As a second sensitivity analysis, we constructed a multivariable Cox regression model for mortality due to infection using the entire cohort to determine: (1) whether the results obtained from the PS-matched cohort were generalizable to the entire cohort, and (2) the risk of mortality due to infection in the anemic group with other important covariates in context, and not in isolation. All covariates were included in the multivariate Cox model for adjustment. Using multivariable Cox regression modeling, we performed subgroup analyses to investigate whether mild, moderate, and severe anemia in the past, were associated with mortality due to infection compared to the non-anemic group.
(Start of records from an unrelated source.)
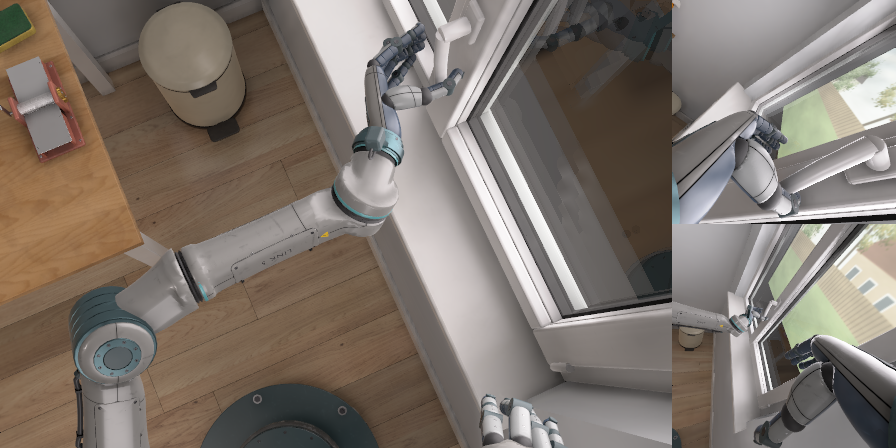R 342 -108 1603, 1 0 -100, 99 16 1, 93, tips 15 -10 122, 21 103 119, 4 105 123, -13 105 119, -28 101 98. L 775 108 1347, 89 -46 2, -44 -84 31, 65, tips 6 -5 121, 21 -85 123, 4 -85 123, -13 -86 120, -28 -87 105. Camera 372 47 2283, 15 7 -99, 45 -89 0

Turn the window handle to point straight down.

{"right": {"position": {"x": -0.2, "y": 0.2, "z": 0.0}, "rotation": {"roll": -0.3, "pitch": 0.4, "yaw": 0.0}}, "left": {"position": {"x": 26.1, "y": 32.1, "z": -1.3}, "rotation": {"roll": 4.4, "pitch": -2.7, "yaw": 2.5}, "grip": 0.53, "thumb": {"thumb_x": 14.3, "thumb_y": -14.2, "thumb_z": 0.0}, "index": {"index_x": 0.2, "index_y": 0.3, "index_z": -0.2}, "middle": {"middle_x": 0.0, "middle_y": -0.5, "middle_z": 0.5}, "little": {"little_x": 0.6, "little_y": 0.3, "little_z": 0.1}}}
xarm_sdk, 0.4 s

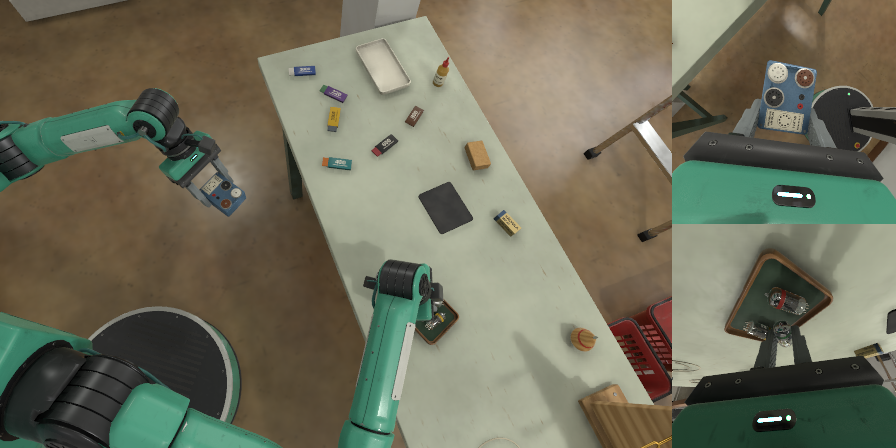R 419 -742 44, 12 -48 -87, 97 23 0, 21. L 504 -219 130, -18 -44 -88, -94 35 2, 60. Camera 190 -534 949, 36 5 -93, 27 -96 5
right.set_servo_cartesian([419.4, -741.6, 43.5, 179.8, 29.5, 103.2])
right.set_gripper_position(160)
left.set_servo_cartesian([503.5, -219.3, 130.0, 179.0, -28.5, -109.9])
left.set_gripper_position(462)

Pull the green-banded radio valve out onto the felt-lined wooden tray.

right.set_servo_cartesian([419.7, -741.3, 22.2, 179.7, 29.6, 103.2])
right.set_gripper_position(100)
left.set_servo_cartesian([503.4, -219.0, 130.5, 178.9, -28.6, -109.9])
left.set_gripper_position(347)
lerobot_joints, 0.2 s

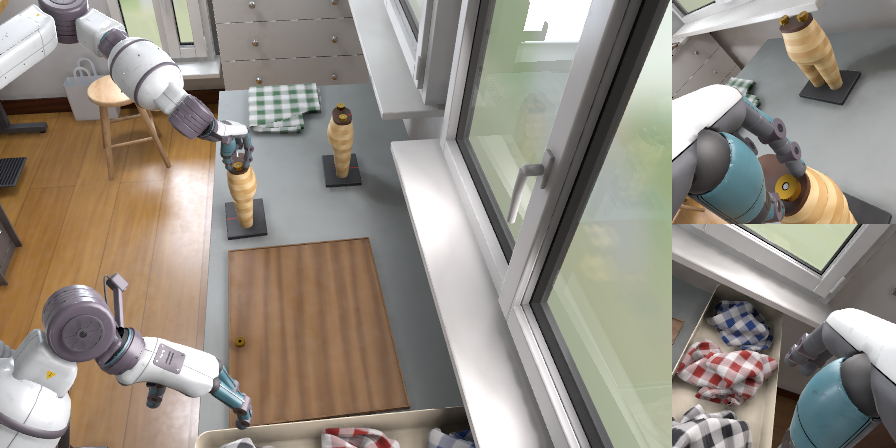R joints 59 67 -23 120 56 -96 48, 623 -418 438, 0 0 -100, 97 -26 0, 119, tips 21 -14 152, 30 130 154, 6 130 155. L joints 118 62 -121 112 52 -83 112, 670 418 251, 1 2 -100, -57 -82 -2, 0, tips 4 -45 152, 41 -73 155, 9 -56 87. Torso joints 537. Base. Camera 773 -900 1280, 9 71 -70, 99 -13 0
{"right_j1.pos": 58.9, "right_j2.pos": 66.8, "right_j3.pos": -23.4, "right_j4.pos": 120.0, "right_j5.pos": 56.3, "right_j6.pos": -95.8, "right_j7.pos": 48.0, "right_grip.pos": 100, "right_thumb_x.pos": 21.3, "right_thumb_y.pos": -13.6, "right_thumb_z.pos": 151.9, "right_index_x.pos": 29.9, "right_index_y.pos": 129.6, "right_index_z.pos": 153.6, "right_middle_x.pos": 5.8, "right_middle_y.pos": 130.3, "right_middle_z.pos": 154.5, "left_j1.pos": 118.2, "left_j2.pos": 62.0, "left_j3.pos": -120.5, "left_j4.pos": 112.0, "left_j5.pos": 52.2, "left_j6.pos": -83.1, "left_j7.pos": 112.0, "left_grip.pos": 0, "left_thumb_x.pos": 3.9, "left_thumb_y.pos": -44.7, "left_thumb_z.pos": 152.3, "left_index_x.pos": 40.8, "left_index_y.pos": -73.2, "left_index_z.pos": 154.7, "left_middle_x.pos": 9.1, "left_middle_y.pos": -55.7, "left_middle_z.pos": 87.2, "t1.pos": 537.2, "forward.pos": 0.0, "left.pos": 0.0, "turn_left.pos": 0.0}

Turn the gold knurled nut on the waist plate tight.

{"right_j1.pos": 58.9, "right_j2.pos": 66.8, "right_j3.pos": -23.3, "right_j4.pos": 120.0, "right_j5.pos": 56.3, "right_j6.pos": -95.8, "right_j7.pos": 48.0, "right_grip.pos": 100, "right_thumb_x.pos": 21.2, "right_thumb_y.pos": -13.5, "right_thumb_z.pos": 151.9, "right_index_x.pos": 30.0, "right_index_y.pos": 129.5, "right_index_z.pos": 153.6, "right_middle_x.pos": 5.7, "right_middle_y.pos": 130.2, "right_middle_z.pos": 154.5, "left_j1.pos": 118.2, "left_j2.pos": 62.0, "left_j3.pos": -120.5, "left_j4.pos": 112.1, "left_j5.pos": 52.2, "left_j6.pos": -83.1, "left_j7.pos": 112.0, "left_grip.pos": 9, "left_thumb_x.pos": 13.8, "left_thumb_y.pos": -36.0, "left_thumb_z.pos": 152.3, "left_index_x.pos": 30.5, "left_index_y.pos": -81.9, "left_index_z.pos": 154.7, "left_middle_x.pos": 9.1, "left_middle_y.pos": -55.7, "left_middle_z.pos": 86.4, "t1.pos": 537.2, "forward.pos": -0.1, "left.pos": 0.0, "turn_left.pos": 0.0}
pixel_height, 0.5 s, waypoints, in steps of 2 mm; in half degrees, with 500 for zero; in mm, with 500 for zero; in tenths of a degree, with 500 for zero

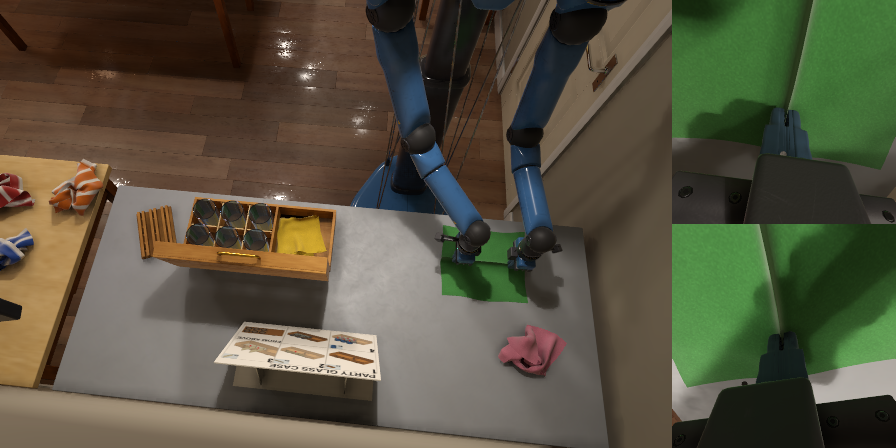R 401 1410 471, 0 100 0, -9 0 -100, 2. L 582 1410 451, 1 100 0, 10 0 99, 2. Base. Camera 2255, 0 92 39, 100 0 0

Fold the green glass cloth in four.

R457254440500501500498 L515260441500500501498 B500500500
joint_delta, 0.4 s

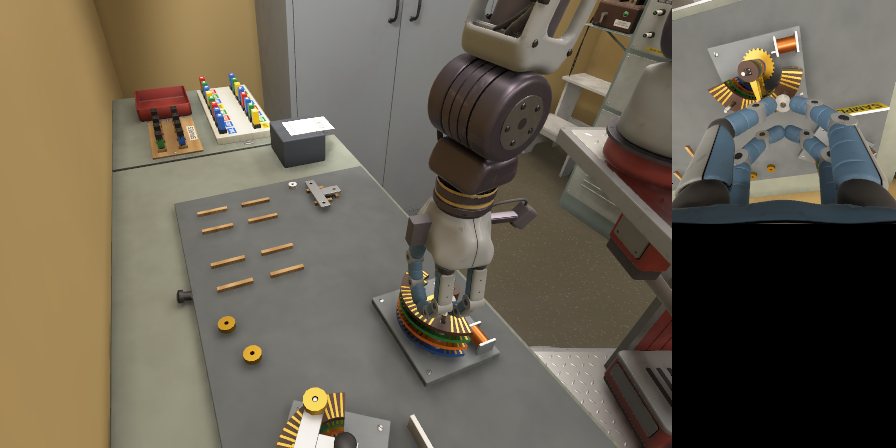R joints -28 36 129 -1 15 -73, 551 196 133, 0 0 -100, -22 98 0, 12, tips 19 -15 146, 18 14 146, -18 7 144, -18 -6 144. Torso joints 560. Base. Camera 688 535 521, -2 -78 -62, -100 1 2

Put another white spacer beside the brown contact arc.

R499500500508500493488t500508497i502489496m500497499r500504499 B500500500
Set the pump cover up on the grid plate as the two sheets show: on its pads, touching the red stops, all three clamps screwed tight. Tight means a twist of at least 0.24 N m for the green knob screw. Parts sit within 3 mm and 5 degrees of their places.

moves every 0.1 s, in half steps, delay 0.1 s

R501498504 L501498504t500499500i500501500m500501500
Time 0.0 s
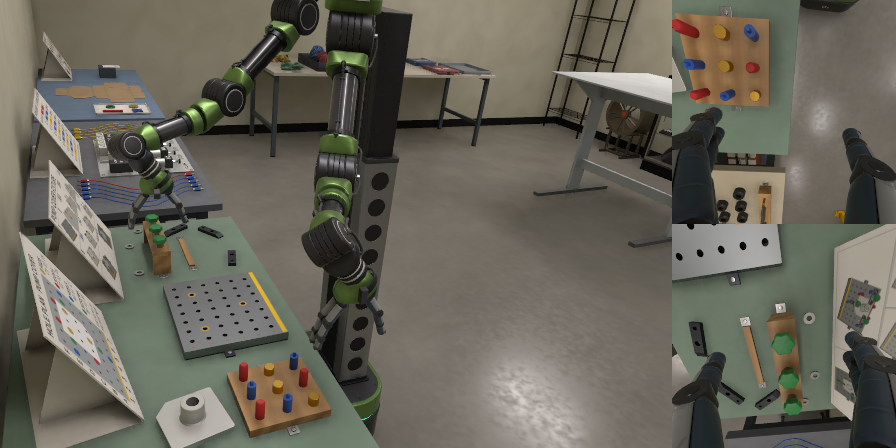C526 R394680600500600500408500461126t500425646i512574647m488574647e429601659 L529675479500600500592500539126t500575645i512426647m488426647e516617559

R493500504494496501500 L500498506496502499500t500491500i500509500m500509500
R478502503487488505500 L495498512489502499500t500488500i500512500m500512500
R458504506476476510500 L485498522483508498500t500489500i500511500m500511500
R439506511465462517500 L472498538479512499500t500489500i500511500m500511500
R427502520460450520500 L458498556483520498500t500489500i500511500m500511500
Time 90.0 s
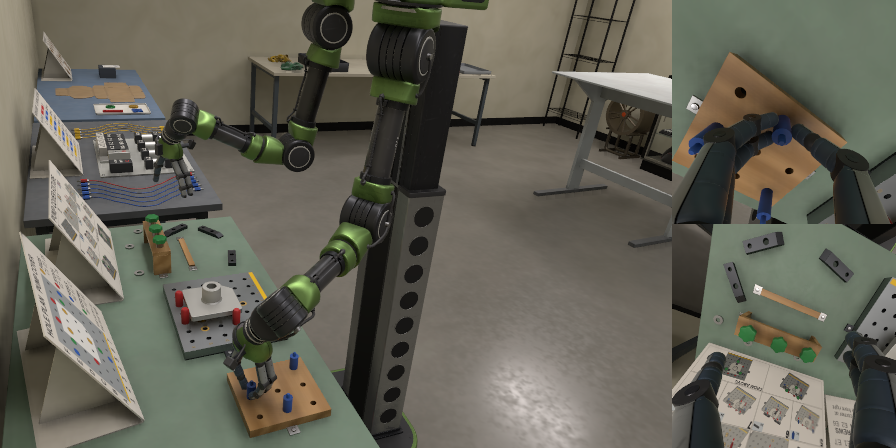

In addition, considering sex is associated with development of anemia [23], we performed subgroup analysis stratified by sex to examine the impact of sex on the association between history of anemia and mortality due to infection. We confirmed that there was no multicollinearity in all multivariable models involving the entire cohort, with a variance inflation factor of < 2.0. The results of the Cox regression are presented as hazard ratios (HRs) with 95% confidence intervals (CIs). C-statistics were used to identify the C-index of the multivariable Cox regression model. All statistical analyses were performed using R software (version 4.0.3 with R packages, the R Project for Statistical Computing, Vienna, Austria). P < 0.05 was considered statistically significant.